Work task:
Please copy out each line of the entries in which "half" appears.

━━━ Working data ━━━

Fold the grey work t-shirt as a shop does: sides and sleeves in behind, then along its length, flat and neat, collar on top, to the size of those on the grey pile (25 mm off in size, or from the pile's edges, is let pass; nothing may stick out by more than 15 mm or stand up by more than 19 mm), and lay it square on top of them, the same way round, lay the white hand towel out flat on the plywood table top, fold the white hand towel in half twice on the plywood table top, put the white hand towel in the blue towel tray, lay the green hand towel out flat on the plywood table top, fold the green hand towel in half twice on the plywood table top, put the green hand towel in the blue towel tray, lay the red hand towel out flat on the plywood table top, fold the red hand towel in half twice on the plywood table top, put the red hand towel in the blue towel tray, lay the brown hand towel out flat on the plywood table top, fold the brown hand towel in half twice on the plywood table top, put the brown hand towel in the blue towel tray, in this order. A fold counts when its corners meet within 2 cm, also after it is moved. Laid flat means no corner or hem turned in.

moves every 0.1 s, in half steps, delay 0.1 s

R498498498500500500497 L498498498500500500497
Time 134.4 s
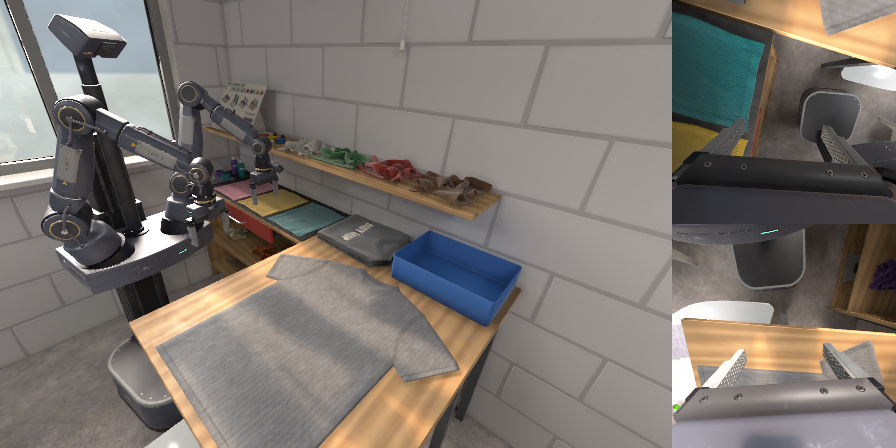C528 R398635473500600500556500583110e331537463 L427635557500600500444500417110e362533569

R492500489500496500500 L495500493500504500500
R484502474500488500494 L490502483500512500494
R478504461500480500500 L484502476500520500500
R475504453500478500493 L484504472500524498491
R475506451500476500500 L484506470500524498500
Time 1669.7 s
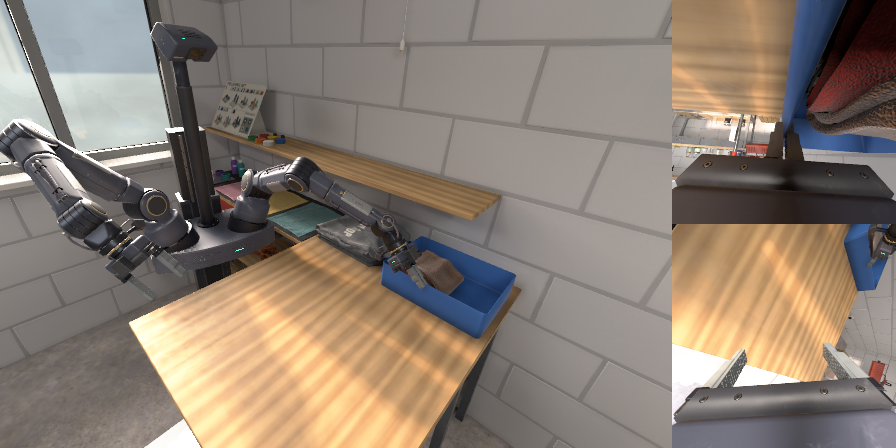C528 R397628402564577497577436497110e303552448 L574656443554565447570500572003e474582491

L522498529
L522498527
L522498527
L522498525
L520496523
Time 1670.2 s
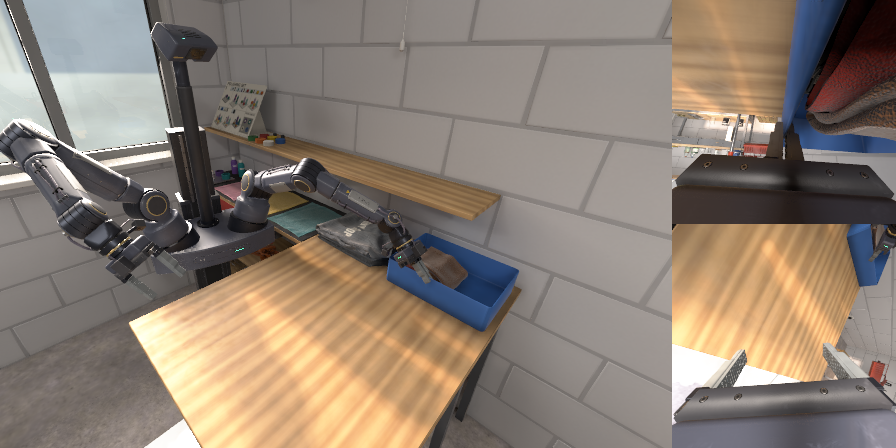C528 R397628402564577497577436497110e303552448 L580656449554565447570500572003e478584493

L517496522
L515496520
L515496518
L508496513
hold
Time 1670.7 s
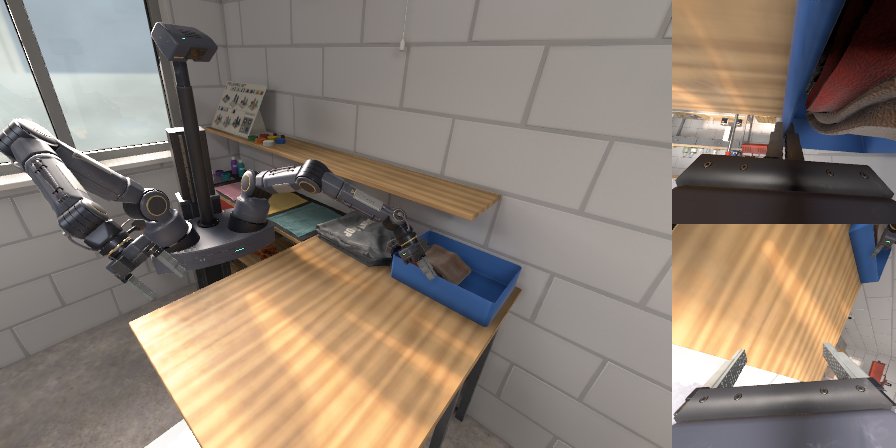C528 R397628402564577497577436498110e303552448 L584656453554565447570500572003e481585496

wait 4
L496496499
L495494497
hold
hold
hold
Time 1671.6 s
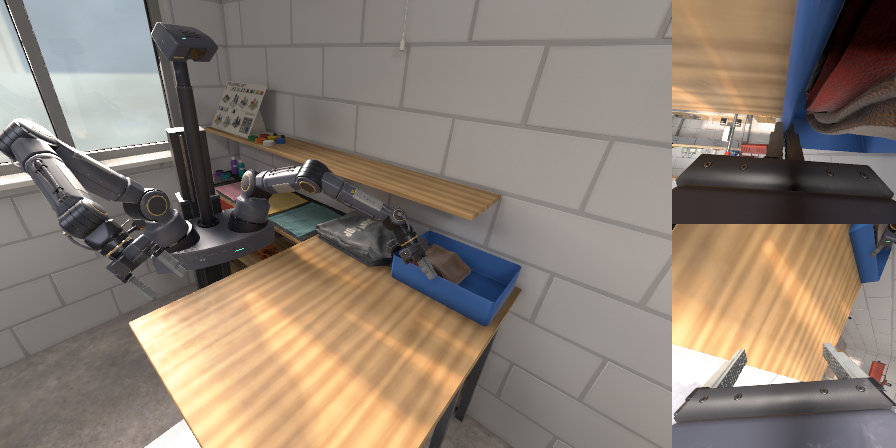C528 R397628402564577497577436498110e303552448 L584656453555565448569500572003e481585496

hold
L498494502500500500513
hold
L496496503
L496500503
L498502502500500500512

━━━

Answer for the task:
Fold the grey work t-shirt as a shop does: sides and sleeves in behind, then along its length, flat and neat, collar on top, to the size of those on the grey pile (25 mm off in size, or from the pile's edges, is let pass; nothing may stick out by more than 15 mm or stand up by more than 19 mm), and lay it square on top of them, the same way round, lay the white hand towel out flat on the plywood table top, fold the white hand towel in half twice on the plywood table top, put the white hand towel in the blue towel tray, lay the green hand towel out flat on the plywood table top, fold the green hand towel in half twice on the plywood table top, put the green hand towel in the blue towel tray, lay the red hand towel out flat on the plywood table top, fold the red hand towel in half twice on the plywood table top, put the red hand towel in the blue towel tray, lay the brown hand towel out flat on the plywood table top, fold the brown hand towel in half twice on the plywood table top, put the brown hand towel in the blue towel tray, in this order. A fold counts when its corners meet within 2 cm, also after it is moved. Laid flat means no corner or hem turned in.
moves every 0.1 s, in half steps, delay 0.1 s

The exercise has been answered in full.